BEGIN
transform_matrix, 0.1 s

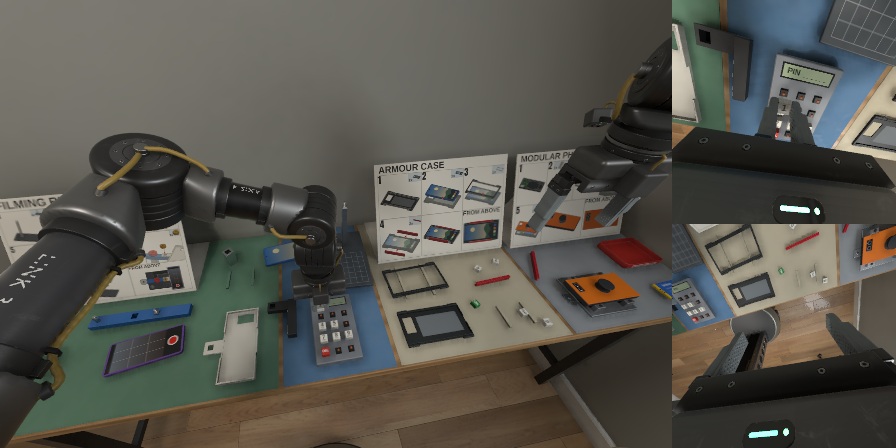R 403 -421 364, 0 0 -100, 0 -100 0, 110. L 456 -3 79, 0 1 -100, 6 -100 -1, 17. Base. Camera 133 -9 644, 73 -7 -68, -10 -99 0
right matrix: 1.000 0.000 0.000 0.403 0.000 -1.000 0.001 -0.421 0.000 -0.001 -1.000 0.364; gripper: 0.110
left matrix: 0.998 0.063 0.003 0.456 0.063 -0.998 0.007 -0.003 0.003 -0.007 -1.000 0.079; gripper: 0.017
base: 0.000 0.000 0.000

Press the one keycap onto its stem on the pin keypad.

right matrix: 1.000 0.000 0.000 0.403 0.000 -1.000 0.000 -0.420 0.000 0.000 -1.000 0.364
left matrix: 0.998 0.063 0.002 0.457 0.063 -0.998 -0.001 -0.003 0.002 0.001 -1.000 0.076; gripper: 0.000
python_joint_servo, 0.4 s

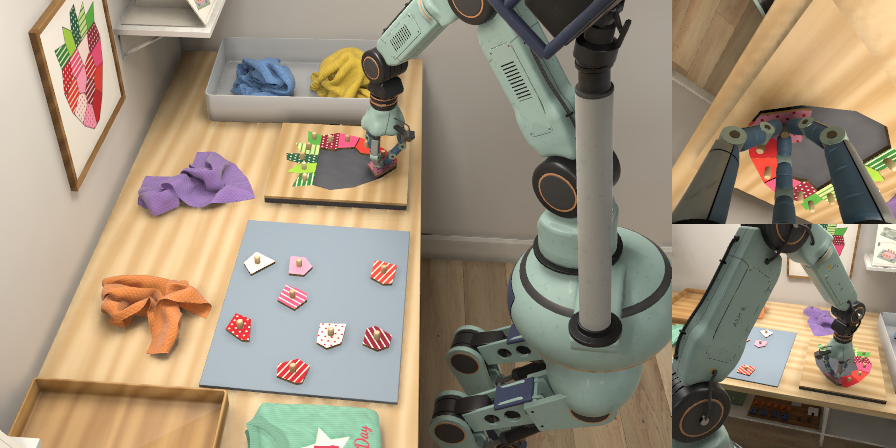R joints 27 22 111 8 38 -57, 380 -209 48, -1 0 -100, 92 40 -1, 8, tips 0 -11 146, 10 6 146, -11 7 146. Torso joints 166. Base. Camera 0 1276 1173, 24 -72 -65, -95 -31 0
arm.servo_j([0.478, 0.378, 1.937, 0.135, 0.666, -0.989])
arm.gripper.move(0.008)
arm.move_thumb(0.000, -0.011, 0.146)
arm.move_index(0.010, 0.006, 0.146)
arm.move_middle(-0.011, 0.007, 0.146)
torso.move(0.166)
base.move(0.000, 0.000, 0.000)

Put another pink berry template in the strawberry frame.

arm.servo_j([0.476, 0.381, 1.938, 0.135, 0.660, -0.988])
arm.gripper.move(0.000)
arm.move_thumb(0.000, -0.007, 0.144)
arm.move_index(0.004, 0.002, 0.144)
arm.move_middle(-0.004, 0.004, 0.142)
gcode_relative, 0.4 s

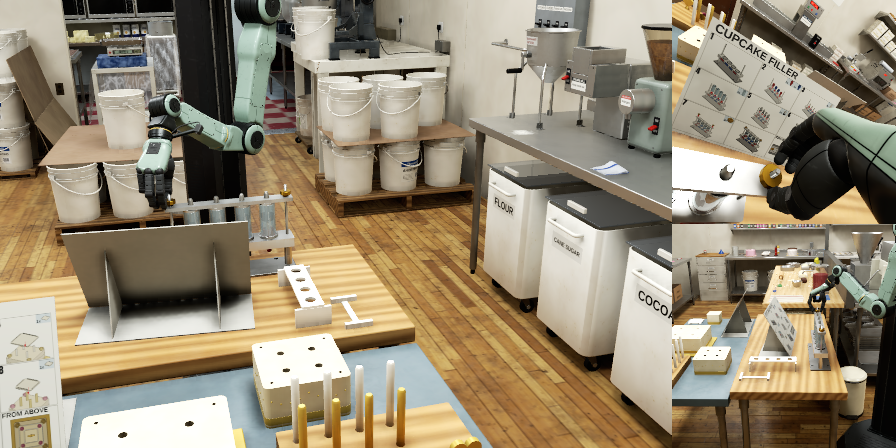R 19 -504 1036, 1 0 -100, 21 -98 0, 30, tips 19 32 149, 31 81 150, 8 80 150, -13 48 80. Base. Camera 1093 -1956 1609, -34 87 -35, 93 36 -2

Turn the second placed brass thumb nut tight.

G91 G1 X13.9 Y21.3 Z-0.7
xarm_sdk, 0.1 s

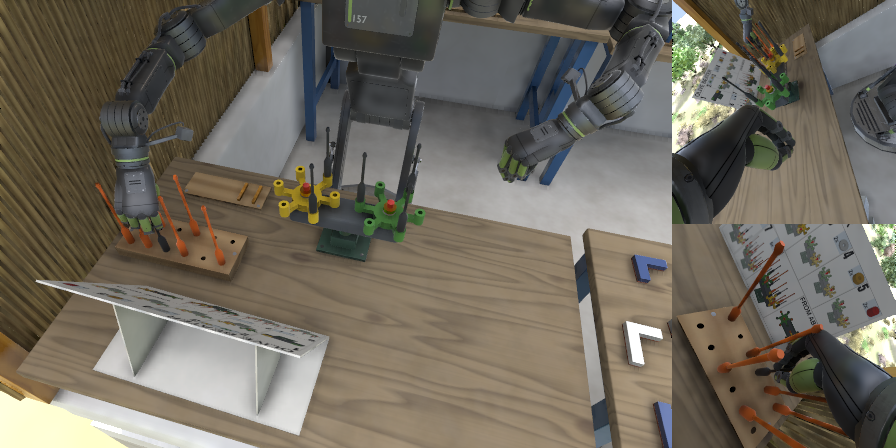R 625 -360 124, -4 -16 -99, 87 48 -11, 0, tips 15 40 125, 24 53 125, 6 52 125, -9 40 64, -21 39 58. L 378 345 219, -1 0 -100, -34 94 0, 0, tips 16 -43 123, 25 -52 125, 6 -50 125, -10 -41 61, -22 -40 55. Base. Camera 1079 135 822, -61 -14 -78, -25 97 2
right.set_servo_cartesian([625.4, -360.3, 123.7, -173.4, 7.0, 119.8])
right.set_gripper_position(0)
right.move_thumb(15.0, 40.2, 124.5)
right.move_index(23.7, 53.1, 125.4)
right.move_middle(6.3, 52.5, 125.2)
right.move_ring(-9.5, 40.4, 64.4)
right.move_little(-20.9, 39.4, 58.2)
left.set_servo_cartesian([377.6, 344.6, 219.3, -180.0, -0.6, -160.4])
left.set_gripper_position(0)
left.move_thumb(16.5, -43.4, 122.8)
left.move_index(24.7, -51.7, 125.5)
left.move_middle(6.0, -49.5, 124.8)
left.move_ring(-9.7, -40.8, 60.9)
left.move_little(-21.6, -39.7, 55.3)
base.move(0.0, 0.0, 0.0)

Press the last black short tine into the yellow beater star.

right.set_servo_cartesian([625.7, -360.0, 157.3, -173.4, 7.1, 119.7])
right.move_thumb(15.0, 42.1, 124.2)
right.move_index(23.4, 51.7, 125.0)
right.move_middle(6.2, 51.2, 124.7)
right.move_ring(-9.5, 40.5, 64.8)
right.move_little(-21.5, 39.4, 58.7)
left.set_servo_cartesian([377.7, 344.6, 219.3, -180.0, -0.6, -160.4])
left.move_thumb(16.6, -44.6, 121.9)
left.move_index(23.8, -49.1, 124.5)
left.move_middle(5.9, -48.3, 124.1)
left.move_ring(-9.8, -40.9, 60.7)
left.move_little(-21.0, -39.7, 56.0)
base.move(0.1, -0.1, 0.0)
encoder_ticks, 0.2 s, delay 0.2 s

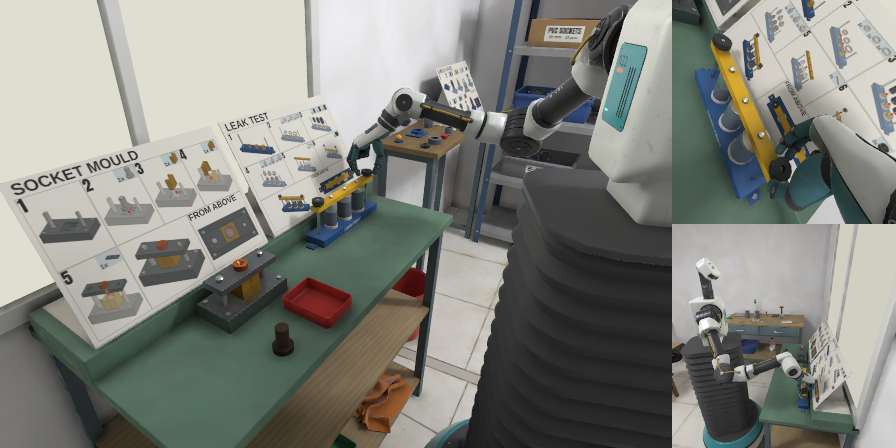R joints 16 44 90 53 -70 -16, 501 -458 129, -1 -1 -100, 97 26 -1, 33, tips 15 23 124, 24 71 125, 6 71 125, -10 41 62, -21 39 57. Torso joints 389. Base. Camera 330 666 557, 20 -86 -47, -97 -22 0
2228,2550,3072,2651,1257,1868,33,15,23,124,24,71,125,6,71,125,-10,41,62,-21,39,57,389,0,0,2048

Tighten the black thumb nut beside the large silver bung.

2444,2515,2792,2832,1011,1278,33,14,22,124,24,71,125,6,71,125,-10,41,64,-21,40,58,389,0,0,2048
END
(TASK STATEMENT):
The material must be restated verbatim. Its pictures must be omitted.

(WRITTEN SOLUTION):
transform_matrix, 0.1 s

R 403 -421 364, 0 0 -100, 0 -100 0, 110. L 456 -3 79, 0 1 -100, 6 -100 -1, 17. Base. Camera 133 -9 644, 73 -7 -68, -10 -99 0
right matrix: 1.000 0.000 0.000 0.403 0.000 -1.000 0.001 -0.421 0.000 -0.001 -1.000 0.364; gripper: 0.110
left matrix: 0.998 0.063 0.003 0.456 0.063 -0.998 0.007 -0.003 0.003 -0.007 -1.000 0.079; gripper: 0.017
base: 0.000 0.000 0.000

Press the one keycap onto its stem on the pin keypad.

right matrix: 1.000 0.000 0.000 0.403 0.000 -1.000 0.000 -0.420 0.000 0.000 -1.000 0.364
left matrix: 0.998 0.063 0.002 0.457 0.063 -0.998 -0.001 -0.003 0.002 0.001 -1.000 0.076; gripper: 0.000
python_joint_servo, 0.4 s

R joints 27 22 111 8 38 -57, 380 -209 48, -1 0 -100, 92 40 -1, 8, tips 0 -11 146, 10 6 146, -11 7 146. Torso joints 166. Base. Camera 0 1276 1173, 24 -72 -65, -95 -31 0
arm.servo_j([0.478, 0.378, 1.937, 0.135, 0.666, -0.989])
arm.gripper.move(0.008)
arm.move_thumb(0.000, -0.011, 0.146)
arm.move_index(0.010, 0.006, 0.146)
arm.move_middle(-0.011, 0.007, 0.146)
torso.move(0.166)
base.move(0.000, 0.000, 0.000)

Put another pink berry template in the strawberry frame.

arm.servo_j([0.476, 0.381, 1.938, 0.135, 0.660, -0.988])
arm.gripper.move(0.000)
arm.move_thumb(0.000, -0.007, 0.144)
arm.move_index(0.004, 0.002, 0.144)
arm.move_middle(-0.004, 0.004, 0.142)
gcode_relative, 0.4 s

R 19 -504 1036, 1 0 -100, 21 -98 0, 30, tips 19 32 149, 31 81 150, 8 80 150, -13 48 80. Base. Camera 1093 -1956 1609, -34 87 -35, 93 36 -2

Turn the second placed brass thumb nut tight.

G91 G1 X13.9 Y21.3 Z-0.7
xarm_sdk, 0.1 s

R 625 -360 124, -4 -16 -99, 87 48 -11, 0, tips 15 40 125, 24 53 125, 6 52 125, -9 40 64, -21 39 58. L 378 345 219, -1 0 -100, -34 94 0, 0, tips 16 -43 123, 25 -52 125, 6 -50 125, -10 -41 61, -22 -40 55. Base. Camera 1079 135 822, -61 -14 -78, -25 97 2
right.set_servo_cartesian([625.4, -360.3, 123.7, -173.4, 7.0, 119.8])
right.set_gripper_position(0)
right.move_thumb(15.0, 40.2, 124.5)
right.move_index(23.7, 53.1, 125.4)
right.move_middle(6.3, 52.5, 125.2)
right.move_ring(-9.5, 40.4, 64.4)
right.move_little(-20.9, 39.4, 58.2)
left.set_servo_cartesian([377.6, 344.6, 219.3, -180.0, -0.6, -160.4])
left.set_gripper_position(0)
left.move_thumb(16.5, -43.4, 122.8)
left.move_index(24.7, -51.7, 125.5)
left.move_middle(6.0, -49.5, 124.8)
left.move_ring(-9.7, -40.8, 60.9)
left.move_little(-21.6, -39.7, 55.3)
base.move(0.0, 0.0, 0.0)

Press the last black short tine into the yellow beater star.

right.set_servo_cartesian([625.7, -360.0, 157.3, -173.4, 7.1, 119.7])
right.move_thumb(15.0, 42.1, 124.2)
right.move_index(23.4, 51.7, 125.0)
right.move_middle(6.2, 51.2, 124.7)
right.move_ring(-9.5, 40.5, 64.8)
right.move_little(-21.5, 39.4, 58.7)
left.set_servo_cartesian([377.7, 344.6, 219.3, -180.0, -0.6, -160.4])
left.move_thumb(16.6, -44.6, 121.9)
left.move_index(23.8, -49.1, 124.5)
left.move_middle(5.9, -48.3, 124.1)
left.move_ring(-9.8, -40.9, 60.7)
left.move_little(-21.0, -39.7, 56.0)
base.move(0.1, -0.1, 0.0)
encoder_ticks, 0.2 s, delay 0.2 s

R joints 16 44 90 53 -70 -16, 501 -458 129, -1 -1 -100, 97 26 -1, 33, tips 15 23 124, 24 71 125, 6 71 125, -10 41 62, -21 39 57. Torso joints 389. Base. Camera 330 666 557, 20 -86 -47, -97 -22 0
2228,2550,3072,2651,1257,1868,33,15,23,124,24,71,125,6,71,125,-10,41,62,-21,39,57,389,0,0,2048

Tighten the black thumb nut beside the large silver bung.

2444,2515,2792,2832,1011,1278,33,14,22,124,24,71,125,6,71,125,-10,41,64,-21,40,58,389,0,0,2048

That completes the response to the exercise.